Ce chef d'entreprise avait déjà dû batailler avec la justice pour maintenir ses enseignes ouvertes, c'était en février 2021. Le tribunal de Grasse avait prononcé une triple relaxe. 

Les détaillants tentent de garder espoir face à cette nouvelle mesure, mais l'amertume se fait sentir. "On risque de fermer nos commerces et de mettre nos employés au chômage", souffle Yoann Bricaud-Scholla à la tête d'une enseigne indépendante à Villeneuve-Loubet dans les Alpes-Maritimes. 

Le CBD, qu’est ce que c’est ?

On estime à 7 millions le nombre de consommateurs en France. 

Démocratisé en 2018, le cannabidiol, aussi appelé CBD, est une molécule extraite de la plante de cannabis. Elle est qualifiée de phytocannabinoïde, c'est-à-dire qu'elle active des récepteurs  présents dans le cerveau. Ces derniers jouent un rôle essentiel dans la régulation des systèmes nerveux et immunitaires. 

Contrairement au tétrahydrocannabinol (THC), le CBD est toléré en France. Il ne produit pas, les effets psycho-actifs de son cousin (altération de certains processus mentaux ou création d'effets euphorisants notamment).

En somme, à la différence du THC, molécule psychoactive du chanvre, le CBD n’a pas d’effet stupéfiant, mais il est "relaxant".

L'accoutumance au THC n'est pas le plus problématique. On peut arriver à s'arrêter sans éprouver trop de manque physique. Le plus inquiétant, ce sont les risques de cancer avec la consommation de cannabis et les problèmes neurologiques sur les jeunes cerveaux. Je ne vois pas l’intérêt de s’acharner sur le CBD alors que ça pouvait être une alternative et qu’on a l'alcool et le tabac qui sont des drogues légales.

Christian Carrère, addictologue

Pour ce spécialiste, des risques avec le CBD subsistent uniquement si les dosages ne sont pas respectés et que les vendeurs contournent les normes établies de 0,3% de THC dans le produit brut.

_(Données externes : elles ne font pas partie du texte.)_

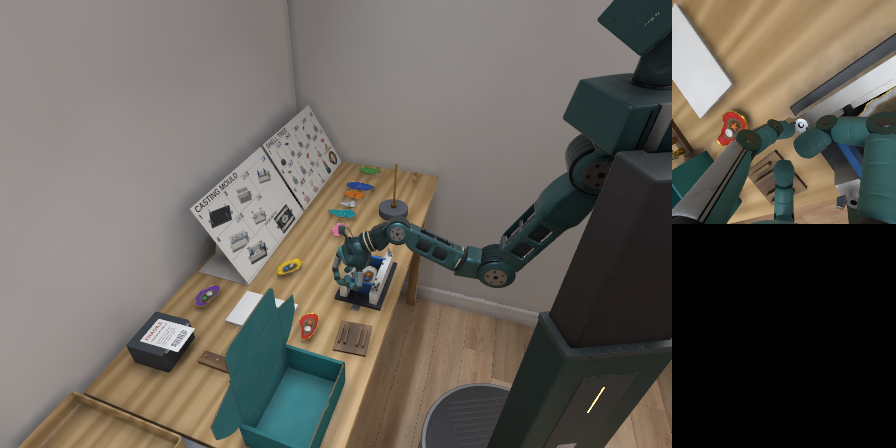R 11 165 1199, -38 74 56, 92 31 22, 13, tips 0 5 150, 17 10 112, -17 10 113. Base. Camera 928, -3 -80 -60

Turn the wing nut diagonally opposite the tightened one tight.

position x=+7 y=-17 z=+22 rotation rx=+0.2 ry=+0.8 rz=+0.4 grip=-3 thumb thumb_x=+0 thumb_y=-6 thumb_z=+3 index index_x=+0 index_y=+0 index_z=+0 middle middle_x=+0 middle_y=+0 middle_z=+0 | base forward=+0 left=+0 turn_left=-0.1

Il ajoute : "Selon moi, le CBD a peu d’action pour les gros fumeurs, mais pour quelqu'un qui n’a jamais touché au cannabis ça peut être bien. Surtout pour les jeunes qui seraient tentés d'essayer cette drogue." 

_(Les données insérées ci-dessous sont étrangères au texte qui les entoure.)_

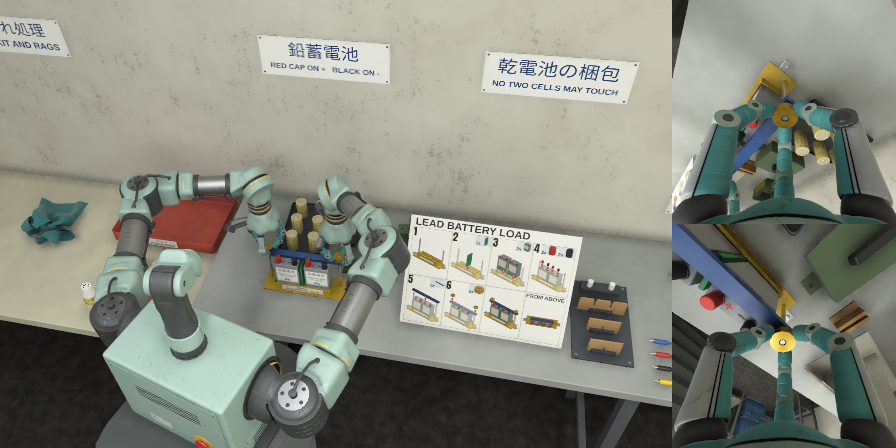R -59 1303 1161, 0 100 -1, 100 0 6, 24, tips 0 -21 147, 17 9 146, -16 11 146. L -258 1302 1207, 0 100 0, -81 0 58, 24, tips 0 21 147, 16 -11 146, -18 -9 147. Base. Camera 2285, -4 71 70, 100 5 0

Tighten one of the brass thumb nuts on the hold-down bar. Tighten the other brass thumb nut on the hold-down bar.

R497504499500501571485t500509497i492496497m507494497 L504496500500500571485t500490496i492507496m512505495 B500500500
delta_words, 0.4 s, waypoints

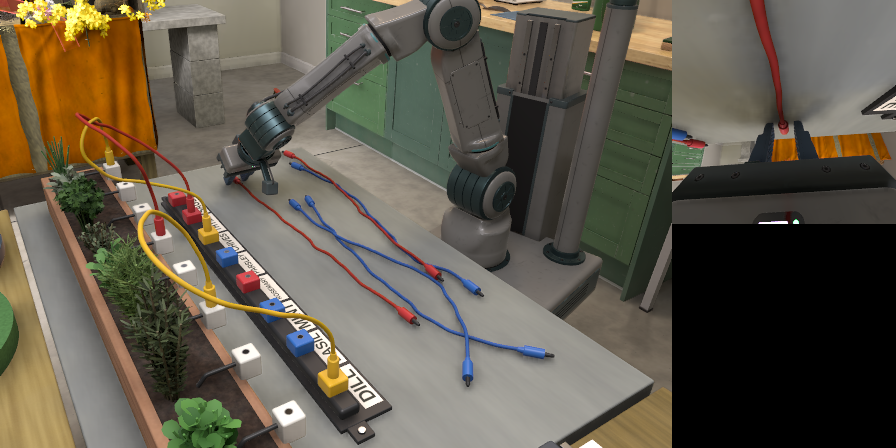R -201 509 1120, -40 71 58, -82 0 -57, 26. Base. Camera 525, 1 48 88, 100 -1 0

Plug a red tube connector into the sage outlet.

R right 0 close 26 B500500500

Pour bien comprendre la différence entre le "chanvre récréatif" et le CBD : 

Le CBD peut être consommé sous différentes formes : e-liquides pour cigarettes électroniques, huiles, tisanes, crèmes, gâteaux ou autres friandises.

On retrouve ces produits dans des distributeurs automatiques ou dans des magasins spécialisés.

Voire cookies ou pizza comme dans certaines boutiques de Nice.

En tout, il y aurait 1500 points de vente en France.